There once was this time when I thought a coworker of mine wanted to kiss me. He was married. We’d left a night shift early because there was nothing to do and he’d walked me home because the street that I live on is nice but maybe not so nice at eleven pm, maybe the kind of street where anything can happen when it’s dark and everyone else has gone to bed. He came up to see my apartment and we talked for a while and then he got up to leave. We hugged on the porch, a little too long, and for an instant of time I thought he might actually kiss me and I pulled back and said, “Shit.”
He said, “What?” like he wasn’t quite sure what had happened.
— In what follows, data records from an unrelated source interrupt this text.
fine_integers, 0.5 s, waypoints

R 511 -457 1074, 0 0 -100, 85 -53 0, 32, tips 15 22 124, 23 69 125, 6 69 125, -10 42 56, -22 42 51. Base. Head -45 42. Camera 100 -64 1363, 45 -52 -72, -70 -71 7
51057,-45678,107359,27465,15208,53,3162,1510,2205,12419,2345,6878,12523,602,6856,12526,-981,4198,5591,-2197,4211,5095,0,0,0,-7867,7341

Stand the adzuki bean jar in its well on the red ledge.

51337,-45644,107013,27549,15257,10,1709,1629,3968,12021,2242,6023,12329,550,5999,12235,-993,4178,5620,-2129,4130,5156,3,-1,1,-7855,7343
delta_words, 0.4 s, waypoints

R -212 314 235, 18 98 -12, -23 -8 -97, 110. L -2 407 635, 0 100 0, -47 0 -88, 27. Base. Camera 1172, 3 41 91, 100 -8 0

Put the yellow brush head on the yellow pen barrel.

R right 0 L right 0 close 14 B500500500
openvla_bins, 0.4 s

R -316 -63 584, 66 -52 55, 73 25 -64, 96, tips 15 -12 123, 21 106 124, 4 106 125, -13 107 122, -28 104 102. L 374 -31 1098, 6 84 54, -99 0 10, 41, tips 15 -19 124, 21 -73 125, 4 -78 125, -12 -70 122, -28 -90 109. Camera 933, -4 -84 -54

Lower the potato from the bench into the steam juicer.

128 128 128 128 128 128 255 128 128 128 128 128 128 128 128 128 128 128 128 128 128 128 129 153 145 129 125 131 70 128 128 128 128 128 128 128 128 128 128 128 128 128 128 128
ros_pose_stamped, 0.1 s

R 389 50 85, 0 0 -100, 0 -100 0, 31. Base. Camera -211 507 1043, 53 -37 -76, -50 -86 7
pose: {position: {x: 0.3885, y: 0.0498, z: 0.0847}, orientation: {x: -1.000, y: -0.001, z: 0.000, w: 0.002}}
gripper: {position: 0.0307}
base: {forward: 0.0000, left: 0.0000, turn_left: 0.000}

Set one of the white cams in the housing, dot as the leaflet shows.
“Nothing. Never mind.” And then he left.
When I look back on it now it feels like maybe there were no kisses waiting in the first place. Like maybe I have always been so desperate, so eager to believe in signs that are not really signs at all. Like I have been waiting for the universe, or God, to kiss me back in situations where that is so clearly not going to happen.
I am not sure what this says about me, anymore.
A year or so ago I left a burner on my stove unattended for a time. After a while I smelled the gas and fixed the knob—I had turned it off but it hadn’t clicked properly shut. It was too late in the night to sleep at a neighbour’s house so I opened all the windows and turned on all my fans and went to bed, and I prayed the whole time I was awake. Please don’t let this be the end. Please.
Mostly, though, I prayed—to God? to myself?—so as to fight the overwhelming urge to go to the stove and light a match, to stand in the centre of my little kitchen and watch the world ignite, pull aside that tissue and reach out for God’s own face, or nothing. To know, once and for all.
I stayed in bed, not burning. Eventually I fell asleep, and while I was dreaming the air cleared and all the gas blew away.